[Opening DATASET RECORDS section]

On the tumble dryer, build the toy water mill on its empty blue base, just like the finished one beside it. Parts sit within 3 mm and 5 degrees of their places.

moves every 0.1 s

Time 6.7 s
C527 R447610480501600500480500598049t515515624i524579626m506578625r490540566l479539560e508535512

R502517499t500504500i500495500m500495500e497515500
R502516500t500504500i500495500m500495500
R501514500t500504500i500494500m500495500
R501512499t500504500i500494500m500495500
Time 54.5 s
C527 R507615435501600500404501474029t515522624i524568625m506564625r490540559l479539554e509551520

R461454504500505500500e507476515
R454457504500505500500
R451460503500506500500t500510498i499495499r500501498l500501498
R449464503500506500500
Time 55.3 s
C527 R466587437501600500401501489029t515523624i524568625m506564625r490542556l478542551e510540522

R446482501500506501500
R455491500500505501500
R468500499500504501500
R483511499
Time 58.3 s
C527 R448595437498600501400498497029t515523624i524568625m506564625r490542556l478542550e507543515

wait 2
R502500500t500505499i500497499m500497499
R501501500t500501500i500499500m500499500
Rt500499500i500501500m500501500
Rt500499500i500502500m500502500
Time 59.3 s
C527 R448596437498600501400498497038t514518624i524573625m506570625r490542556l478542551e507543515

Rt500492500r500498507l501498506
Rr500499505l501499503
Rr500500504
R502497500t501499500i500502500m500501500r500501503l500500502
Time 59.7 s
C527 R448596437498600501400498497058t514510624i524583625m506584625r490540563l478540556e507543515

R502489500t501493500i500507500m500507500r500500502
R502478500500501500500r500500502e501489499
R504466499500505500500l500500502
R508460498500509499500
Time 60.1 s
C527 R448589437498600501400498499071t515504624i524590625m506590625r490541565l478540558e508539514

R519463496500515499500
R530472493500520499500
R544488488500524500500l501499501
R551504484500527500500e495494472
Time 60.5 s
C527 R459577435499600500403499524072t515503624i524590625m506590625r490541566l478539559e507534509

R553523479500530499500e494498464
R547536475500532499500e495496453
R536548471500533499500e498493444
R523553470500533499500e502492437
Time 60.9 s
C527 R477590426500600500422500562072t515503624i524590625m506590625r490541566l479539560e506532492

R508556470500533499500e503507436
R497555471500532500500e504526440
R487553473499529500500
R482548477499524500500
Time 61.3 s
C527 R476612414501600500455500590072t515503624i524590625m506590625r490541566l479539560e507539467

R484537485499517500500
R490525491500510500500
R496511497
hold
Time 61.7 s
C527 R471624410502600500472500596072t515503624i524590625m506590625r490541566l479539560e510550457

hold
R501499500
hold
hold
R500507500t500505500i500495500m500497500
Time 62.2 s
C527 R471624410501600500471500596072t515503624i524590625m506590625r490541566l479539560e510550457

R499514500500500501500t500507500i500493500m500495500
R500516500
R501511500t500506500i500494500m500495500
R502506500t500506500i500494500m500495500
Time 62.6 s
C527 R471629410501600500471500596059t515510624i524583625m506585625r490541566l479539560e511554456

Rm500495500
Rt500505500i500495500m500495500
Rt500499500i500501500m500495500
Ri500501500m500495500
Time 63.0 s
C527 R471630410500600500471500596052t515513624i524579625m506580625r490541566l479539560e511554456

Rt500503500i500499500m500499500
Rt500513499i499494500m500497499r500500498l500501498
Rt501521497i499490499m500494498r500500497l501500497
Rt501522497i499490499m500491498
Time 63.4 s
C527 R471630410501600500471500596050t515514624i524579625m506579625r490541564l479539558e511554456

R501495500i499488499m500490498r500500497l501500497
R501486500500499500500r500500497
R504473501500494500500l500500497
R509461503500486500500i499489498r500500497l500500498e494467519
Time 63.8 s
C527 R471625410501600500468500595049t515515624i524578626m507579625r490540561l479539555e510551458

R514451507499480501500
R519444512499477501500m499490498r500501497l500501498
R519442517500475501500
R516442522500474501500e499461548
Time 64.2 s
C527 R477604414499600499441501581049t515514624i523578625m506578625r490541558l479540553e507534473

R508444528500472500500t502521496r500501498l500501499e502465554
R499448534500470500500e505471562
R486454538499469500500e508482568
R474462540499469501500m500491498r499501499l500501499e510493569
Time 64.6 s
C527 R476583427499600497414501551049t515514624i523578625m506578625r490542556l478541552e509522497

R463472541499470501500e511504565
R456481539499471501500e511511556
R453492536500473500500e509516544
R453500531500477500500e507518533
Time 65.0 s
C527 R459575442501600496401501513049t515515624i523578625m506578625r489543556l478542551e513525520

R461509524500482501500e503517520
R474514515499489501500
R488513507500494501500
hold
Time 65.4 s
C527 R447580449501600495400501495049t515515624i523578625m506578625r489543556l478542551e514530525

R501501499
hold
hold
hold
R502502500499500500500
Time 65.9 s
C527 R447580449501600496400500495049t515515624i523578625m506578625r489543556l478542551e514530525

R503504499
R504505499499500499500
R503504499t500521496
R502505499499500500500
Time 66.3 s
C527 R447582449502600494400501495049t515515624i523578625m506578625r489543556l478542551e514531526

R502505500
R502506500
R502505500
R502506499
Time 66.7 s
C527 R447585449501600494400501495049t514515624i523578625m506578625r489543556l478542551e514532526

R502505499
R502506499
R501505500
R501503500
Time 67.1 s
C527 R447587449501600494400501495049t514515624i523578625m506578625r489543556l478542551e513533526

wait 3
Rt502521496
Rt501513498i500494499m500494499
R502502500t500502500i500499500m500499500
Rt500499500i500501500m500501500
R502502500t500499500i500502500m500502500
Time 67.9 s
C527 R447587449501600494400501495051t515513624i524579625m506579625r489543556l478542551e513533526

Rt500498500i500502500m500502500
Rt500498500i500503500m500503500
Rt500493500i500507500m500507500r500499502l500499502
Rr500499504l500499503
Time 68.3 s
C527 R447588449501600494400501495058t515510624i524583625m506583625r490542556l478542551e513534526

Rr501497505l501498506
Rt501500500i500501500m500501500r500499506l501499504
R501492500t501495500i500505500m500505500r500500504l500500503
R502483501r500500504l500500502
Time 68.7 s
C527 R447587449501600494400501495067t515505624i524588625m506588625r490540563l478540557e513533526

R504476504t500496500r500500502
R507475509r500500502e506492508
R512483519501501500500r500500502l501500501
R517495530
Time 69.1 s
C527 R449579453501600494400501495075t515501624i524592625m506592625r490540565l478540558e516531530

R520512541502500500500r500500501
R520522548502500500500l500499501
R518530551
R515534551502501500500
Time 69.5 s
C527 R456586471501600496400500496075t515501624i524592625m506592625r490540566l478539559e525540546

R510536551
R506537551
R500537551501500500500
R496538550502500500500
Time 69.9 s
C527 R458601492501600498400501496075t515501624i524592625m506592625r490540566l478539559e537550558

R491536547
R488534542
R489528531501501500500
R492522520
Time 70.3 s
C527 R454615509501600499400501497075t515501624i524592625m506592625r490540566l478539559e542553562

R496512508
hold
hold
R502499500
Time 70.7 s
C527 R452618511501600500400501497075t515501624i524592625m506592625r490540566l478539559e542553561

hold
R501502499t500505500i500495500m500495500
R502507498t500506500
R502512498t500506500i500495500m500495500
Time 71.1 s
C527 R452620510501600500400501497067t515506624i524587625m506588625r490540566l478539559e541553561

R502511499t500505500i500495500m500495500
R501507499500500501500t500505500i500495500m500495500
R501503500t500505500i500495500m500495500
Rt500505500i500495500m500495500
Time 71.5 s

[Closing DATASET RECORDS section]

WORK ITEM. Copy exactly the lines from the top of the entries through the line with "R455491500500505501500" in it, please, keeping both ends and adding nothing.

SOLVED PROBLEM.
On the tumble dryer, build the toy water mill on its empty blue base, just like the finished one beside it. Parts sit within 3 mm and 5 degrees of their places.

moves every 0.1 s

Time 6.7 s
C527 R447610480501600500480500598049t515515624i524579626m506578625r490540566l479539560e508535512

R502517499t500504500i500495500m500495500e497515500
R502516500t500504500i500495500m500495500
R501514500t500504500i500494500m500495500
R501512499t500504500i500494500m500495500
Time 54.5 s
C527 R507615435501600500404501474029t515522624i524568625m506564625r490540559l479539554e509551520

R461454504500505500500e507476515
R454457504500505500500
R451460503500506500500t500510498i499495499r500501498l500501498
R449464503500506500500
Time 55.3 s
C527 R466587437501600500401501489029t515523624i524568625m506564625r490542556l478542551e510540522

R446482501500506501500
R455491500500505501500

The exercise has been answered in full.